A suitable scheme must "meet a number of conditions confirmed with the Inland Revenue and the Occupational Pension Regulatory Authority (OPRA) and employers can check its registration and whether it meets legal conditions by beaming into a register on the Internet at www.stakeholder.opra.gov.uk" (Try saying that in anything but a monotone!).

And don't forget, folks! You have to send to the stakeholder provider the names of your employees, their national insurance numbers and contributions, together with any contributions you may decide to make yourself - but more on this later.

Then there are the deadlines: those contributions must be paid to the provider within 19 days at the end of each month in which the contributions are made. Any mispayments will have to be reported by the stakeholder provider by OPRA in which case you risk a fine...

And all those employers who piously say: "Not us - we have a scheme in place already" I say - are you sure? For example, if your staff aren't offered membership to an occupational pension scheme within 12 months of joining a company, or your employee is aged more than 18 years or has more than five years to go before retirement, then contractual arrangements for that occupational pension scheme will have to be reviewed.

What is more, think again if your existing group personal pension plan means that as an employer you are contributing less than three per cent of their basic earnings; or if the scheme isn't offered as part of the contract of employment.

Think again if onerous charges are imposed should the staff member want to transfer to another scheme; or if recruits are not allowed to join the scheme within three months of joining the company.

Think again if your scheme does not allow payments to be deducted from the company's payroll system.

All right. Stop moaning. There is nothing you can do about it except act on it.

And you may want to dive into the wave by turning a burden into an advantage.
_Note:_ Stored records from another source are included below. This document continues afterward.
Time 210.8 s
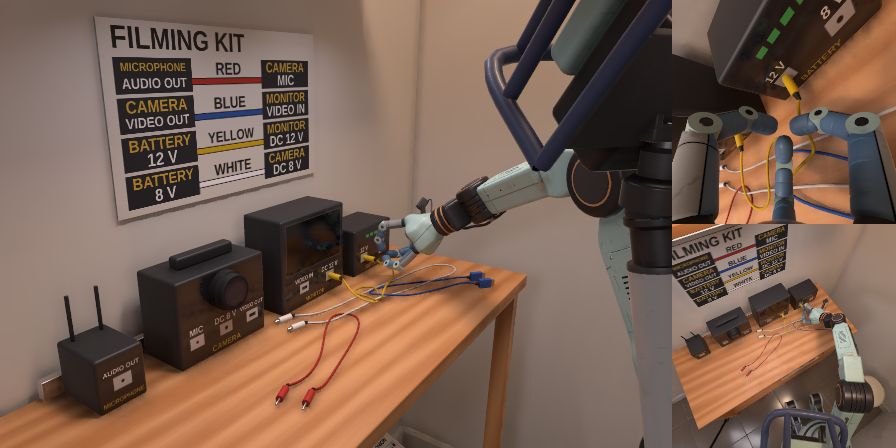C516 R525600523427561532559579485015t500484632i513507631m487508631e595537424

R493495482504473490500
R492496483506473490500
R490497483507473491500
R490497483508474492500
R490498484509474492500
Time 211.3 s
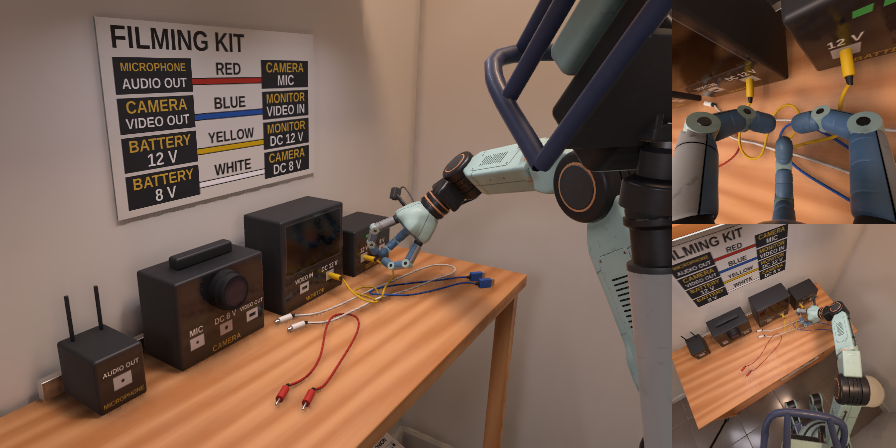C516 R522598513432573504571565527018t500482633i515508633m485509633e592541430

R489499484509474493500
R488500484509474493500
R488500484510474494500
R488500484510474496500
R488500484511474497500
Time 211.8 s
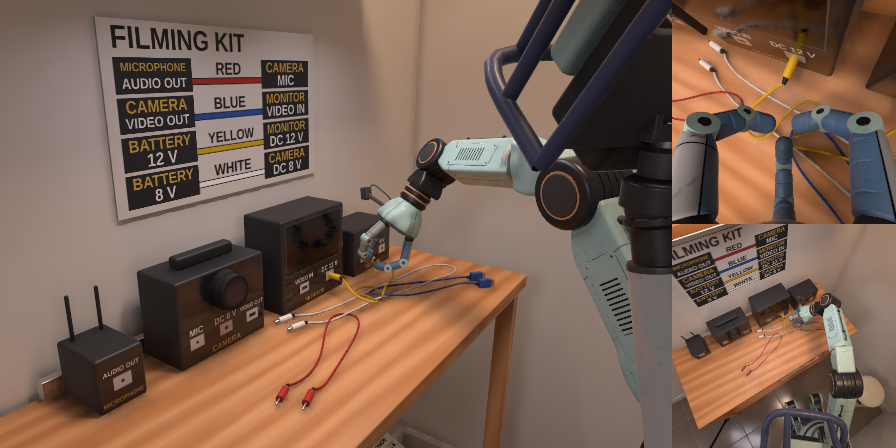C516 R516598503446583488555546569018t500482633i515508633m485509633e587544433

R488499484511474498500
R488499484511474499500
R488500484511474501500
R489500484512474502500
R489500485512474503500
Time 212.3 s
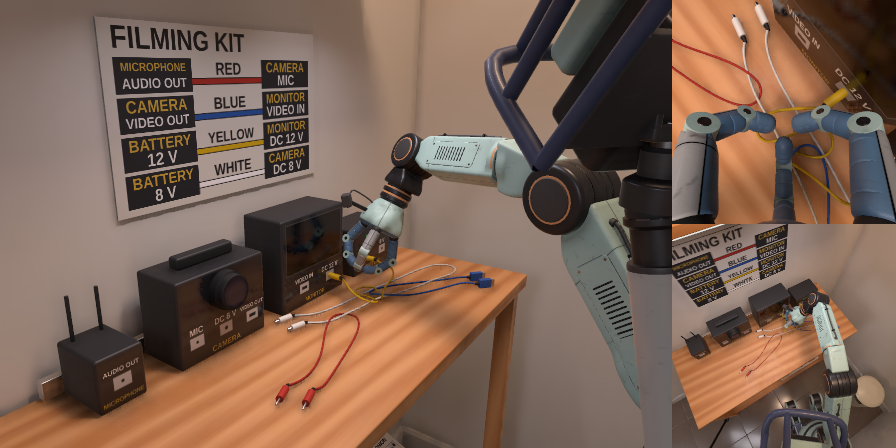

Waterhouse, the chartered surveyors in Bootham, have done just that, by not only preparing to comply with stakeholder legislation, but planning to make contributions towards the pensions themselves.

The company gets tax relief. Their employees get extra benefits tax free. And their customers benefit from a happy, more stable workforce which works its way back into the bottom line.

Whichever way you tackle that wave it is an opportunity for firms to review fully their existing schemes and, surprise, surprise, there are organisations like financial advisers and financial institutions keen to get involved and if necessary, administer the scheme in a way that brings advantages to everyone.